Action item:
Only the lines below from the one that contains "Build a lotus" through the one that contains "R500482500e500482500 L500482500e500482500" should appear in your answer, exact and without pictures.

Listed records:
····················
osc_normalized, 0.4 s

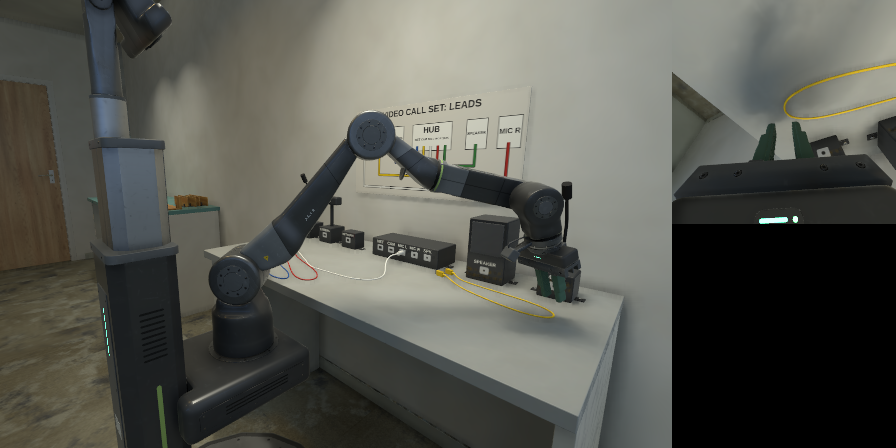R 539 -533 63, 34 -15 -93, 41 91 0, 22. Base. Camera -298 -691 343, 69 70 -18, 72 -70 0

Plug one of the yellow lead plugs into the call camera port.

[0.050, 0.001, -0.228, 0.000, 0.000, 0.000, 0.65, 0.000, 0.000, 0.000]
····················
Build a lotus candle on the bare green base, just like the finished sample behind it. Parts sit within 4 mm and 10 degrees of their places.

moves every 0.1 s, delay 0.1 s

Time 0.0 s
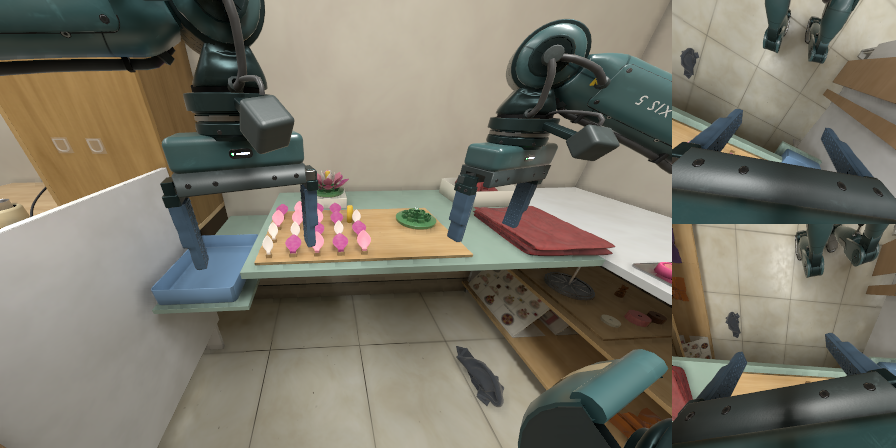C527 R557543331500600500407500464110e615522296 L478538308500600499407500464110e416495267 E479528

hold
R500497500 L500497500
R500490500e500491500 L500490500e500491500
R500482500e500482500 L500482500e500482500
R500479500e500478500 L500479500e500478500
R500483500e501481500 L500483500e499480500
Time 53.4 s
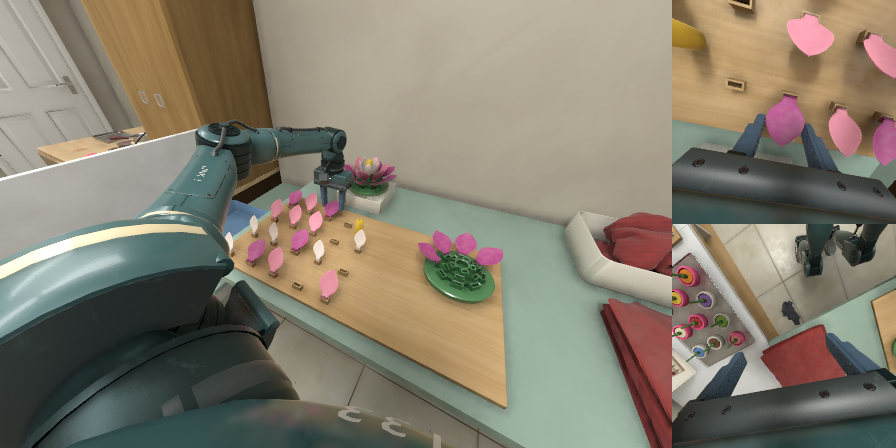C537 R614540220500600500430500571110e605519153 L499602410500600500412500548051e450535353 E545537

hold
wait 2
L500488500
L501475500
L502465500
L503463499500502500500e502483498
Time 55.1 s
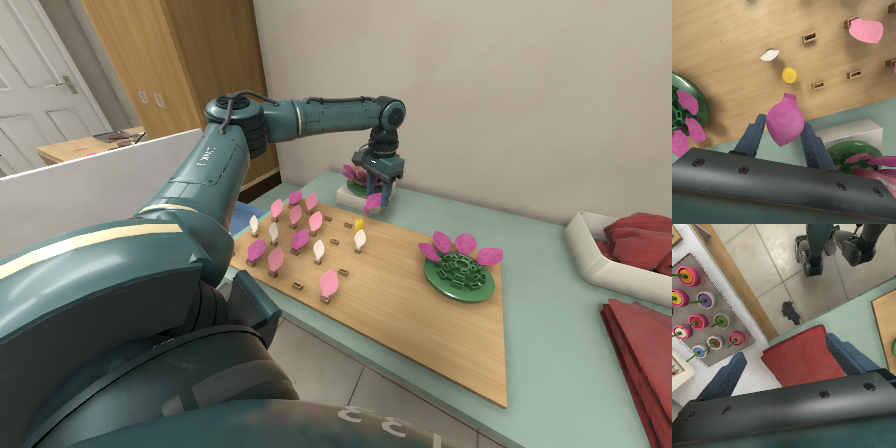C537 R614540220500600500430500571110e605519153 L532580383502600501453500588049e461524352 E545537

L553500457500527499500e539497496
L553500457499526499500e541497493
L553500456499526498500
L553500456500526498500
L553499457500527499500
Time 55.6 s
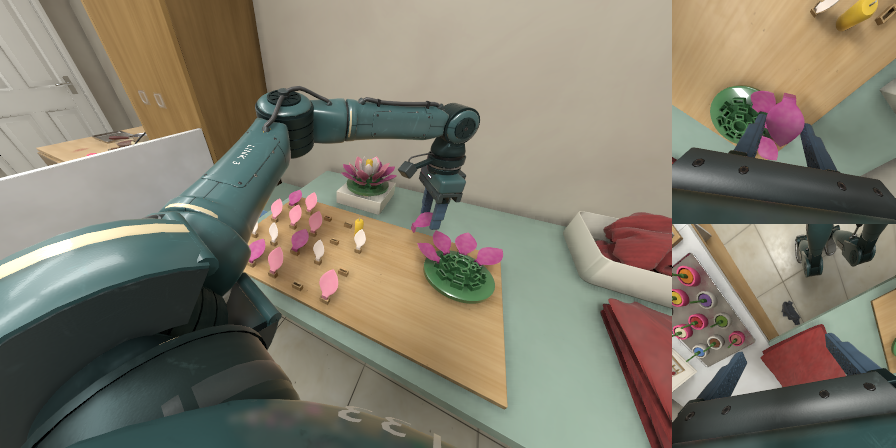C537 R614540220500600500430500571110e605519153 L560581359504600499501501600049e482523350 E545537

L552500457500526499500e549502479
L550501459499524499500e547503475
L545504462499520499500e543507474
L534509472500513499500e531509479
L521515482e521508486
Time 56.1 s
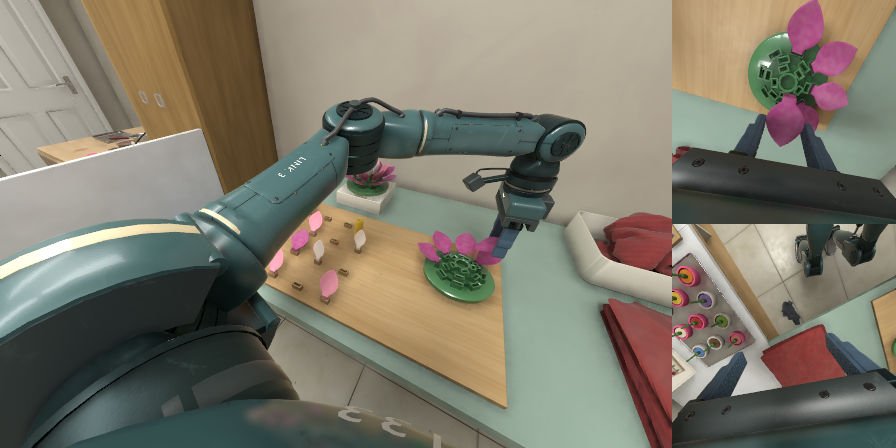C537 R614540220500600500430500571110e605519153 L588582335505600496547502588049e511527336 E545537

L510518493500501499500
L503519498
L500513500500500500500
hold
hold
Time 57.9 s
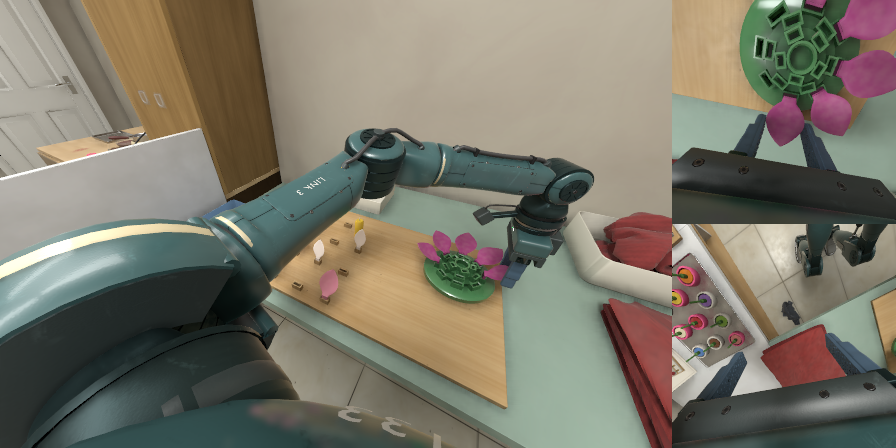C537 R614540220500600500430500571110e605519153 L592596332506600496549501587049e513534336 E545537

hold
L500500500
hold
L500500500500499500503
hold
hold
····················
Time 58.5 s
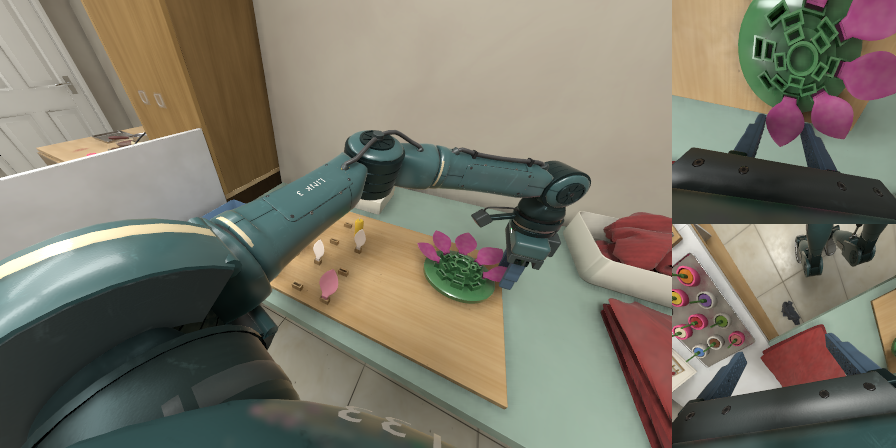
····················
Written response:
Build a lotus candle on the bare green base, just like the finished sample behind it. Parts sit within 4 mm and 10 degrees of their places.

moves every 0.1 s, delay 0.1 s

Time 0.0 s
C527 R557543331500600500407500464110e615522296 L478538308500600499407500464110e416495267 E479528

hold
R500497500 L500497500
R500490500e500491500 L500490500e500491500
R500482500e500482500 L500482500e500482500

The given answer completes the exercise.